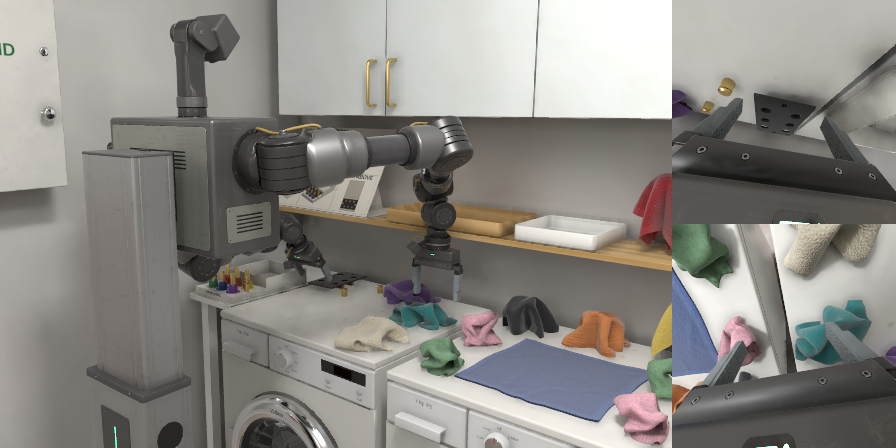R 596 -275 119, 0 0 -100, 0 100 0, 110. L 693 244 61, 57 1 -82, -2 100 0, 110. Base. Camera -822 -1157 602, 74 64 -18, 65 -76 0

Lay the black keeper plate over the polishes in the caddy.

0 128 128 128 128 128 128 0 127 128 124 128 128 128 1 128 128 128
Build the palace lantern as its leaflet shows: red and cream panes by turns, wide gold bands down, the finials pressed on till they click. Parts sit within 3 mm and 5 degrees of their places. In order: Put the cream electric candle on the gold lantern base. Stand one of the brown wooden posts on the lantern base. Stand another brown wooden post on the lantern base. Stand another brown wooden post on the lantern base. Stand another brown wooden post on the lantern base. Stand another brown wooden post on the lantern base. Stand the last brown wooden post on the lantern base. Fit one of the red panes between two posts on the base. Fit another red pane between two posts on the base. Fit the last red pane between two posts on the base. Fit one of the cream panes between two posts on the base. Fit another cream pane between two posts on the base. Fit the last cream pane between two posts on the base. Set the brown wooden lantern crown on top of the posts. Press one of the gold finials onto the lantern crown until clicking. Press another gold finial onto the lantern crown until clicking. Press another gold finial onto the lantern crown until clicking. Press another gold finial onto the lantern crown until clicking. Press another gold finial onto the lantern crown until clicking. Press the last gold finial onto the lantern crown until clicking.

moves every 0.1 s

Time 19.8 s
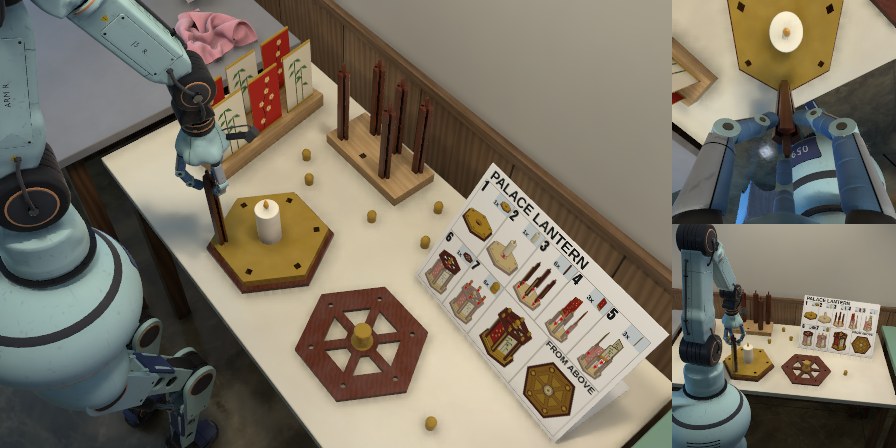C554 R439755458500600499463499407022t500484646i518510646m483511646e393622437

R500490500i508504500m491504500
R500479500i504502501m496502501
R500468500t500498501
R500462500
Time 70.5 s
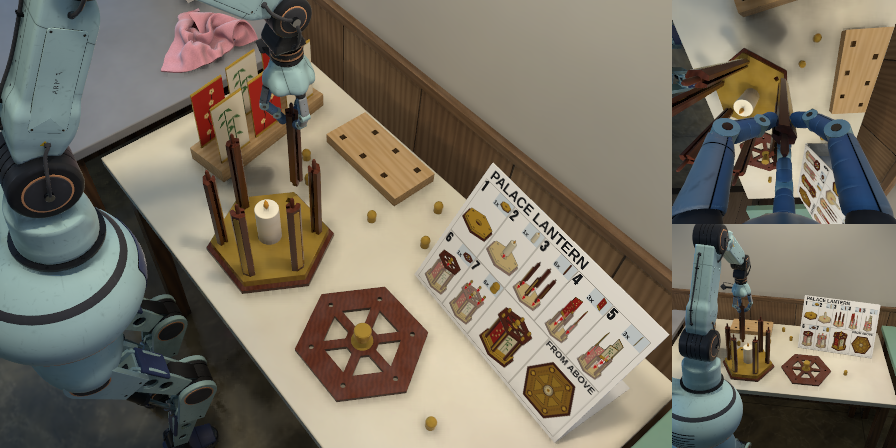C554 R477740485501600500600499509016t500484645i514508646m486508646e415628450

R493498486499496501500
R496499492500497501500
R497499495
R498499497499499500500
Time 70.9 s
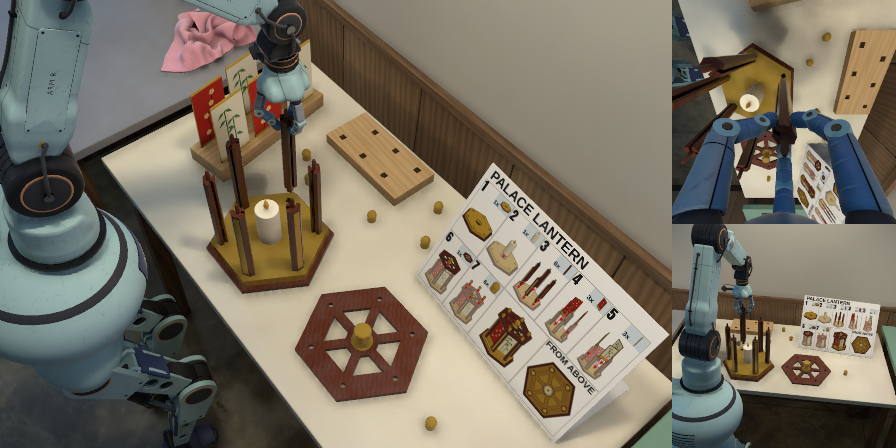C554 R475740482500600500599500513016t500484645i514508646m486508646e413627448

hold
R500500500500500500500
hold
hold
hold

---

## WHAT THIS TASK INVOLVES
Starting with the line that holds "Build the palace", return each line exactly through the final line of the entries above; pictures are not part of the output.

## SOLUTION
Build the palace lantern as its leaflet shows: red and cream panes by turns, wide gold bands down, the finials pressed on till they click. Parts sit within 3 mm and 5 degrees of their places. In order: Put the cream electric candle on the gold lantern base. Stand one of the brown wooden posts on the lantern base. Stand another brown wooden post on the lantern base. Stand another brown wooden post on the lantern base. Stand another brown wooden post on the lantern base. Stand another brown wooden post on the lantern base. Stand the last brown wooden post on the lantern base. Fit one of the red panes between two posts on the base. Fit another red pane between two posts on the base. Fit the last red pane between two posts on the base. Fit one of the cream panes between two posts on the base. Fit another cream pane between two posts on the base. Fit the last cream pane between two posts on the base. Set the brown wooden lantern crown on top of the posts. Press one of the gold finials onto the lantern crown until clicking. Press another gold finial onto the lantern crown until clicking. Press another gold finial onto the lantern crown until clicking. Press another gold finial onto the lantern crown until clicking. Press another gold finial onto the lantern crown until clicking. Press the last gold finial onto the lantern crown until clicking.

moves every 0.1 s

Time 19.8 s
C554 R439755458500600499463499407022t500484646i518510646m483511646e393622437

R500490500i508504500m491504500
R500479500i504502501m496502501
R500468500t500498501
R500462500
Time 70.5 s
C554 R477740485501600500600499509016t500484645i514508646m486508646e415628450

R493498486499496501500
R496499492500497501500
R497499495
R498499497499499500500
Time 70.9 s
C554 R475740482500600500599500513016t500484645i514508646m486508646e413627448

hold
R500500500500500500500
hold
hold
hold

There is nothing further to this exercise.